The design of this model provides a predictable foundation for a data center network:

  • Physically scaling the three-layer model involves identifying port density requirements and purchasing an appropriate number of switches for each layer.
  • Structured cabling requirements are also predictable, as interconnecting between layers is done the same way across the data center.
  • growing a three-layer network is as simple as ordering more switches and running more cable against well-known capital and operational cost numbers.

The 3 Tiered topology ( composed by Core-Aggregation-Access) could be inefficient in a datacenter context: problem with bottleneck occurred by Eest-West traffic, non-linear scaling in terms of performance and costs and not completing consumption of the available network resources, has been favored the adoption of the leaf-spine network topology.

Talking more about East-West traffic, network segments are spread across multiple switches requiring hosts to travers networks interconnection. The huge growth of this traffic is given by  the adoption of converged (or hyperconverged) systems and the virtualization, that simply increase the host density per host and rack and requires more and more bandwidth performing management activities (like DRS, backup) or simply increase performance for software defined storage systems that are “walking” with virtualized systems (like storage virtualization like vSAN)

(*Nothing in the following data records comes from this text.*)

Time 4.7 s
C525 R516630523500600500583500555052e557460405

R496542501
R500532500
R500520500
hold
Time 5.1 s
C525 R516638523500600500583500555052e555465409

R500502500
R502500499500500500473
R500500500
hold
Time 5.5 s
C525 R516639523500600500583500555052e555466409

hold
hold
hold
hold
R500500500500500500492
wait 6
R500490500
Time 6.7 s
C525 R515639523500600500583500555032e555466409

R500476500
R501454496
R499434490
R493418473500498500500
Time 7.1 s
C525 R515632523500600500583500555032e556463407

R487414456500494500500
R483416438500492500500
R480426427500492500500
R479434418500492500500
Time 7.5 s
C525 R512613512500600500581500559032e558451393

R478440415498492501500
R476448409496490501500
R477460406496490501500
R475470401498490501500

A leaf-spine design scales horizontally through the addition of spine switches, which spanning-tree deployments with a traditional three-layer design cannot do. This is similar to the traditional three-layer design, just with more switches in the spine layer. In a leaf-spine topology, all links are used to forward traffic, often using modern spanning-tree protocol replacements such as Transparent Interconnection of Lots of Links (TRILL) or Shortest Path Bridging (SPB). TRILL and SPB provide forwarding across all available links, while still maintaining a loop-free network topology, similar to routed networks.

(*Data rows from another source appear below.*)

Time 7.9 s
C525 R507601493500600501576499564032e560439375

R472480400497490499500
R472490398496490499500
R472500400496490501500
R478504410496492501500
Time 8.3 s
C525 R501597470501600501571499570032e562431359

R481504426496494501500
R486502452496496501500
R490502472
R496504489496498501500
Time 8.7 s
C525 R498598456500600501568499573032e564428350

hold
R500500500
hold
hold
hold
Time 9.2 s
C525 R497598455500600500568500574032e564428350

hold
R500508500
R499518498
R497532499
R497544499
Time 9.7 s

  • All East-West traffic are equidistant
  • Uses all interconnection links
  • supports fixed configuration switches –> Leaf-spine allows for interconnections to be spread across a large number of spine switches, obviating the need for massive chassis switches in some leaf-spine designs.


  • A spine can only extend to a certain point before either the spine switches are out of ports and unable to interconnect more leaf switches, or the oversubscription rate between the leaf and spine layers is unacceptable
  • Leaf-spine networks also have significant cabling requirements
  • Interconnecting switches dozens of meters apart requires expensive optical modules, adding to the overall cost of a leaf-spine deployment


Differentiate virtual network topologies and Given a specific physical topology, determine what challenges could be addressed by a VMware NSX implementation.

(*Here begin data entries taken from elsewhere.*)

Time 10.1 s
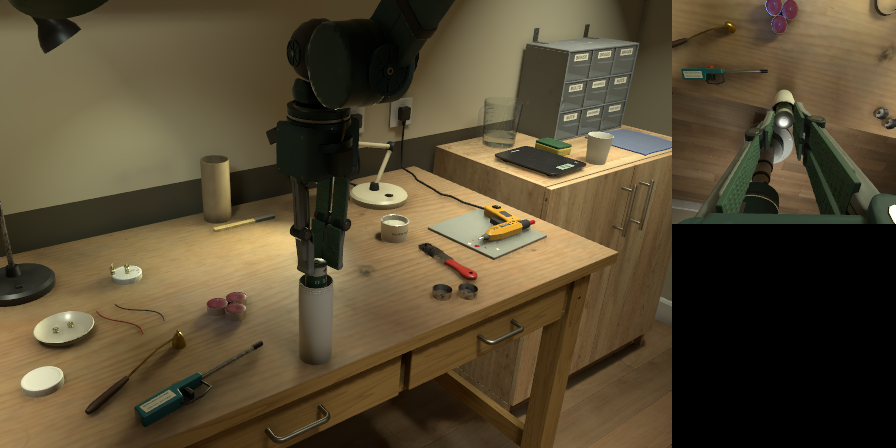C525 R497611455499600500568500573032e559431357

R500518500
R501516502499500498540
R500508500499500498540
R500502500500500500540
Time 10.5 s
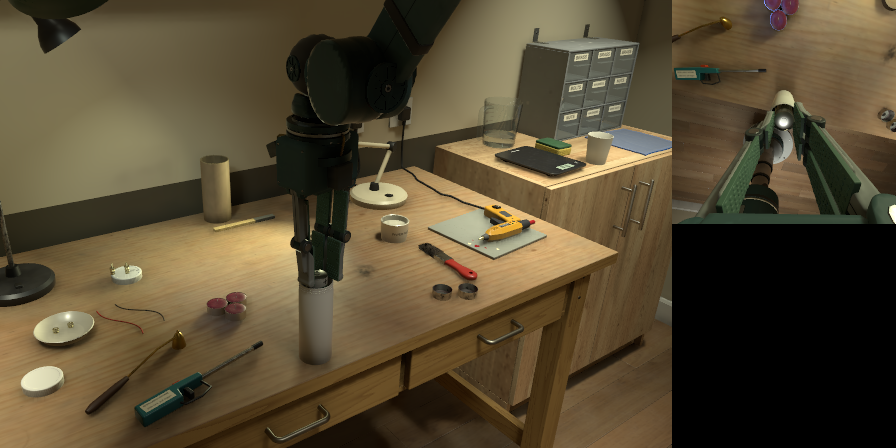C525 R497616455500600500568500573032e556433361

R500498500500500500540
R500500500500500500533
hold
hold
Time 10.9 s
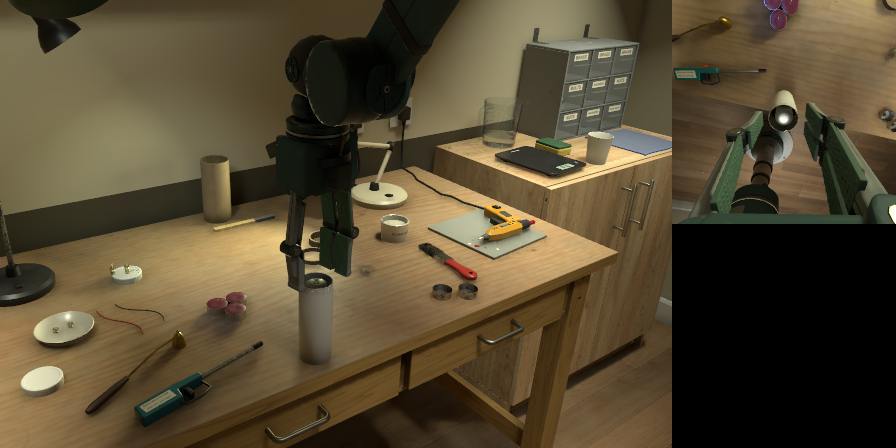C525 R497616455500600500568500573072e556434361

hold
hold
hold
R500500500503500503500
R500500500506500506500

A typical multi-tier application architecture is composed by database tier, application tier and presentation/web tier. All tier must be protected against networks attacks and could be assisted by load-balancer and/or VPN as well. Every network segments which provide network connection between VMs in the same tier must be “isolated”.


The logical switching capability in the NSX platform provides the ability to spin up isolated logical L2 networks with the same flexibility and agility that exists virtual machines.

Endpoints, both virtual and physical, can connect to logical segments and establish connectivity independently from their physical location in the data center network.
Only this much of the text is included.